Reviewed by Jimmy Giesler
In William Butler Yeats' poem, “Politics,” composed specifically as the final poem in his life's collected works, he confesses that although his years brought him great wisdom and skill as a poet, he still longed for his innocent youth. Yeats used his craft to gracefully exit the stage of poetry and said farewell to the craft he loved, and now it seems that Brian Louis Pearce, born in 1933, might be doing the same in Growling.
From the first lines of the first poem to the concluding stanza, these poems scream at time's impatience while quietly asking for the past to return to the present in a unified conclusion to Pearce's life. Growling is divided into twelve sections, each section demanding a specific form in stanza and meter. Seven of these sections are “studies,” while the other five are poems that capture each study's observations and combine them with various topics, including Giacometti, a deadly drought, the importance of memory, and so on.
The first two sections of Growling, “Studies at Sixty-Six” and “Studies at Sixty-Eight,” contain the reader's first experiences with Pearce's struggle of associating his age with the end of his life. “Studies at Sixty-Six” shows Pearce's frantic attempt to understand how his years were spent, presenting dozens of images that gracefully transport the speaker from wars to childhood fantasies and eventually to being “a snatcher of breath, hauled through nostrils too closed.” This section ends with an inconclusive and eerie decomposition of existence, but Pearce manages to brighten the tone with “Studies at Sixty-Eight.” Here the speaker embraces his fall from youth, stating, “The falling feline suffers the less because it doesn't fight its fall.” Pearce also advocates incorporating the act of remembering into the present: “Live once. Remember. Live again but better,” suggesting that fusing the past with the present can alleviate the pain of facing one's mortality. These two sections maintain an inviting atmosphere; Pearce's images follow a bit of an upward curve in their complexity, gradually preparing readers for the more erratic sections that follow.
Growling then proceeds with several sections capturing the memories and ideas that the speaker incorporates into his “better-lived” final years. In “White Water,” for instance, the speaker is rafting down a river, explaining that a guide is present to help anyone who needs it. However, the speaker admits that he'd rather help himself--that falling into the icy water would be worth the rush of escaping danger independent of any sort of “guide.”
“Dry Mass” is a longer poem separated into two parts, “I August, 1995,” and “II September, 1995,” and serves as the epicenter of the collection. Here Pearce describes a dry and dying landscape reminiscent of Eliot's “The Waste Land,” and explains that life dries people's souls similarly. Pearce writes that hope and prayer are merely torture, offering false senses of security that ultimately remain unfulfilling. The only thing that sustains our souls as we search for water, according to Pearce, is the will to love. Pearce's final reward in the second section of “Dry Mass” is an endless storm of water, delivering an overwhelming sense of appreciation for his final years. Although the imagery in this section is a little too similar to that in Eliot's poetry at times, Pearce does manage to make this poem a work of his own by carrying language and ideas presented in the earlier poems, creating a continuous flow as Growling progresses. Already Pearce has gone through a noticeable shift in his consciousness as he rejects his former philosophies and becomes more focused on his new interest in the self.

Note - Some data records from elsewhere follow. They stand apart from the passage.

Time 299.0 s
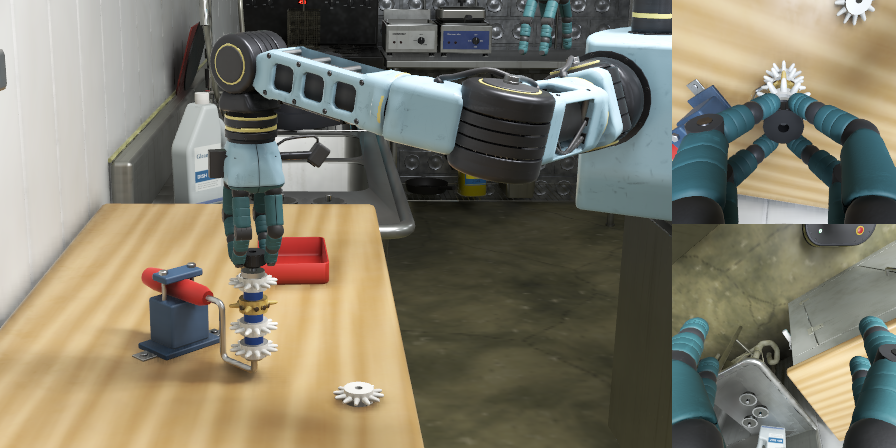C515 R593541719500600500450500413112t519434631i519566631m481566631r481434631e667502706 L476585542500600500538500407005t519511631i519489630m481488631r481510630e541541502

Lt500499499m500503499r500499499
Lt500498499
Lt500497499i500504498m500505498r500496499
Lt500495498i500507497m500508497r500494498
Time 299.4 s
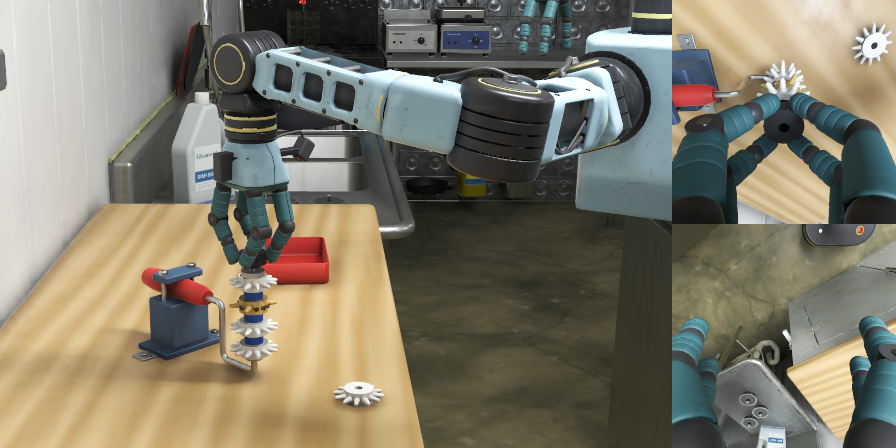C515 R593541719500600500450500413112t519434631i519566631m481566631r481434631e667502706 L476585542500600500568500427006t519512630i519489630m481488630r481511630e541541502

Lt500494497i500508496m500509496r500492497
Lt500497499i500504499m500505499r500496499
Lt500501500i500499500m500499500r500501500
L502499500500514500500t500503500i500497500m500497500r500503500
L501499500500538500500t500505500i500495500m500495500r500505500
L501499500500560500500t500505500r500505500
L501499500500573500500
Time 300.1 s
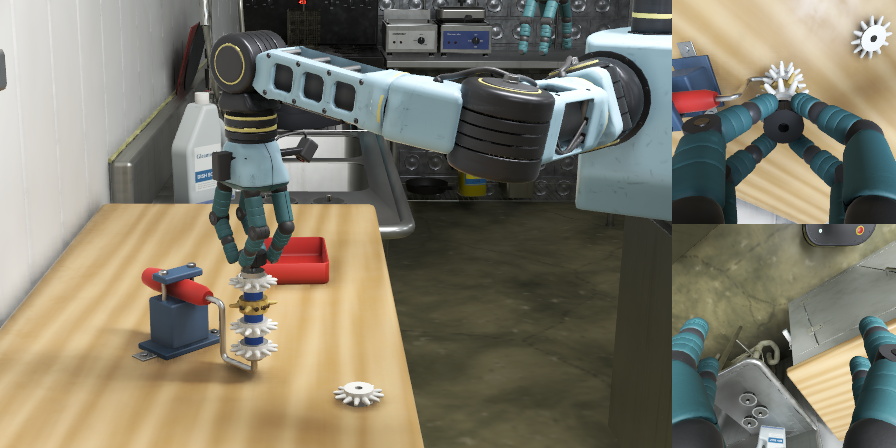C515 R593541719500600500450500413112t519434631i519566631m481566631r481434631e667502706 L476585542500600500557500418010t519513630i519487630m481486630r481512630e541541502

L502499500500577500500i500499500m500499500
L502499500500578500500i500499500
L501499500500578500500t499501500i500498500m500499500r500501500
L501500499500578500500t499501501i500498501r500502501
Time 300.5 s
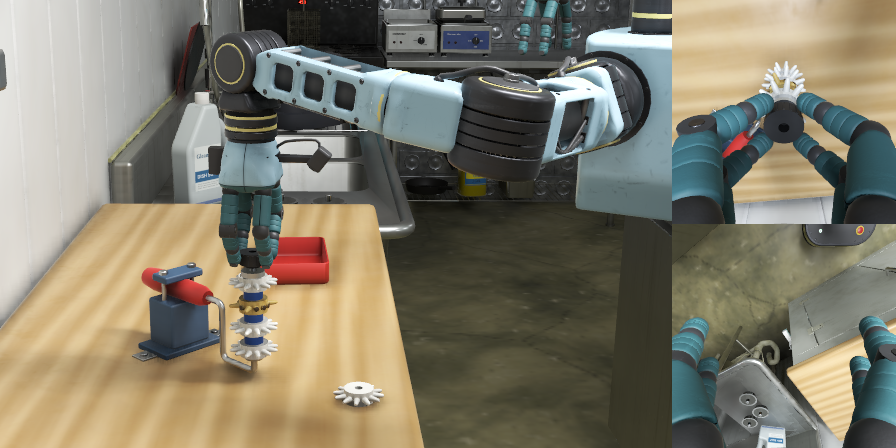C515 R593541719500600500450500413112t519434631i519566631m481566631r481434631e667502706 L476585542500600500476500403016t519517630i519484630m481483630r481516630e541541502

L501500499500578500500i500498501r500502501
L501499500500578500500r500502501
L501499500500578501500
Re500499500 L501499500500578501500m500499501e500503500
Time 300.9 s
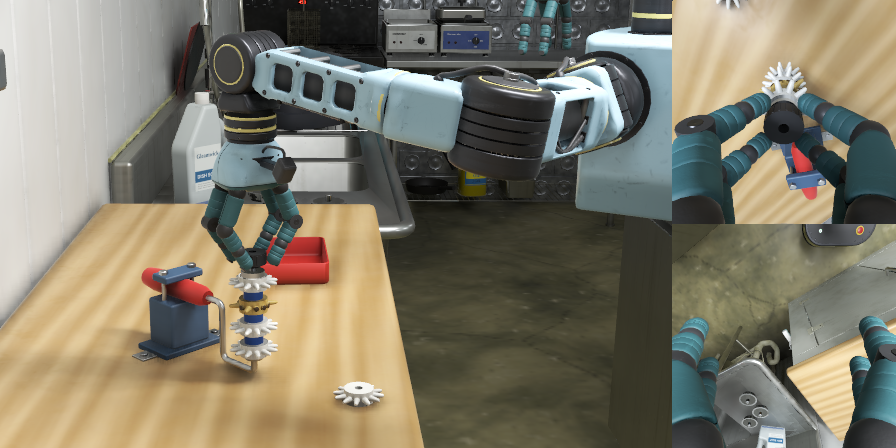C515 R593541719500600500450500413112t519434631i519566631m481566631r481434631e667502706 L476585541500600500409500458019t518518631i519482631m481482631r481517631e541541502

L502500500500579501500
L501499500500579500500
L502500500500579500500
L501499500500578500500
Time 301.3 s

Pearce returns to his “studies” with “Studies at Seventy: Basso,” in which readers notice an incorporation of fantasy in the speaker's reality. Pearce's images get more complicated in these sections as he increases the number of literary allusions and bold admissions of living in fantasy. He explains his fascination with imagination by sending postcard that reads,
imagination counts.
It's the underlying rail on which we, like
the tram on the other side [not shown], must run:
if in doubt, make it up.
These lines sum up Pearce's ideas throughout Growling. Here Pearce seems perfectly content without knowing the meaning of life.
Finding contentment in the final years of life has obviously been difficult for Brian Louis Pearce, but Growling documents the poet's acknowledgement and acceptance of mortality through cleverly crafted verse. Pearce uses memory not just as a recollection of the past, but also as complementary accessory to the present, a concept similar to Toni Morrison's “rememory” in Beloved. Pearce is not writing poetry that will revolutionize existentialist literature (not that he particularly wants to). Instead, he has created a book of poems expressing a personal struggle to accept death's approach. He closes Growling with a short poem entitled “Bulawayo Bookery,” a moment of final satisfaction for the speaker. Pearce writes that he has simultaneously watched the cockroaches and the clock, a final exclamation of survival as the speaker nears his final moments. This poem closes with an image of a “bicycle pump wriggling across the floor,” perhaps suggesting that the speaker has removed his air supply to initiate the end of his life. If Growling is the final publication of Pearce's career, it is a humble bow and a smirked “farewell.”